Personal information
- Born: 13 October 1895 Malmö, Sweden
- Died: 5 August 1958 (aged 62) Malmö, Sweden
- Weight: + 87 kg (192 lb)

Sport
- Sport: Wrestling
- Event: Greco-Roman
- Club: IK Sparta

Medal record
Men's Greco-Roman wrestling
Representing Sweden
Olympic Games
| Gold medal – first place | 1920 Antwerp | Middleweight |
| Gold medal – first place | 1924 Paris | Light heavyweight |
| Gold medal – first place | 1932 Los Angeles | Heavyweight |
World Championships
| Gold medal – first place | 1922 Stockholm | Middleweight |
European Championships
| Gold medal – first place | 1925 Milan | Light heavyweight |
| Gold medal – first place | 1930 Stockholm | Heavyweight |
| Gold medal – first place | 1931 Prague | Heavyweight |
| Bronze medal – third place | 1933 Helsinki | Heavyweight |

= Carl Westergren =

Swedish wrestler (1895–1958)

Carl "Calle" Oscar Westergren (13 October 1895 – 5 August 1958) was a Swedish wrestler who competed in the 1920, 1924, 1928, and 1932 Summer Olympics. He won gold medals in Greco-Roman wrestling in 1920, 1924 and 1932; in 1924 he also finished sixth in freestyle wrestling.

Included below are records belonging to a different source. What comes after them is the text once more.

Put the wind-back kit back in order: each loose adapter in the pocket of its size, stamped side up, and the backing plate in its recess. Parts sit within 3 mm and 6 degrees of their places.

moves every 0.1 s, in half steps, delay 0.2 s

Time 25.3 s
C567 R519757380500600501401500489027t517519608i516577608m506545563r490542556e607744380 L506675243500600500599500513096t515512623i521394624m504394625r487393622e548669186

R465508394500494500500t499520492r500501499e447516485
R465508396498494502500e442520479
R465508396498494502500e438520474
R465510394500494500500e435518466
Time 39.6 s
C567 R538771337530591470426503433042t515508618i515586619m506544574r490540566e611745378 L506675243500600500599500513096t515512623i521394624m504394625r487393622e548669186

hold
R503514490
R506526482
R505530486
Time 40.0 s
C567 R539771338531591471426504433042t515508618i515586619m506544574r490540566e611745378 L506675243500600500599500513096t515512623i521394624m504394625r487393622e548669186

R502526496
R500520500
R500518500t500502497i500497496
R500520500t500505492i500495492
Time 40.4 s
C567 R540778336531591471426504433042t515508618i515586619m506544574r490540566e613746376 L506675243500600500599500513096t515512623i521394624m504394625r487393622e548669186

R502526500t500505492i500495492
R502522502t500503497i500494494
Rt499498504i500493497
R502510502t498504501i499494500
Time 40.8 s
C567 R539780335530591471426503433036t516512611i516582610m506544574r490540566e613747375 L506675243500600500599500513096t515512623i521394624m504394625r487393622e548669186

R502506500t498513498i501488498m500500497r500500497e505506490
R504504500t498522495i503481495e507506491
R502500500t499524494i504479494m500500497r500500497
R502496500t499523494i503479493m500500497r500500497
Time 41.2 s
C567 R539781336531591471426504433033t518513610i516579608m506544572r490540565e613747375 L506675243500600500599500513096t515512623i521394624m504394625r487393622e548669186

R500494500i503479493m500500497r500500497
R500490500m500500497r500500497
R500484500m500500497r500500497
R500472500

In Greco-Roman wrestling, Westergren also won the world middleweight title in 1922, as well as three European titles in different weight classes: middleweight in 1925, light-heavyweight in 1930, and unlimited in 1931. He worked as a bus driver and had two elder brothers who also trained in wrestling. He later became a keen pigeon breeder.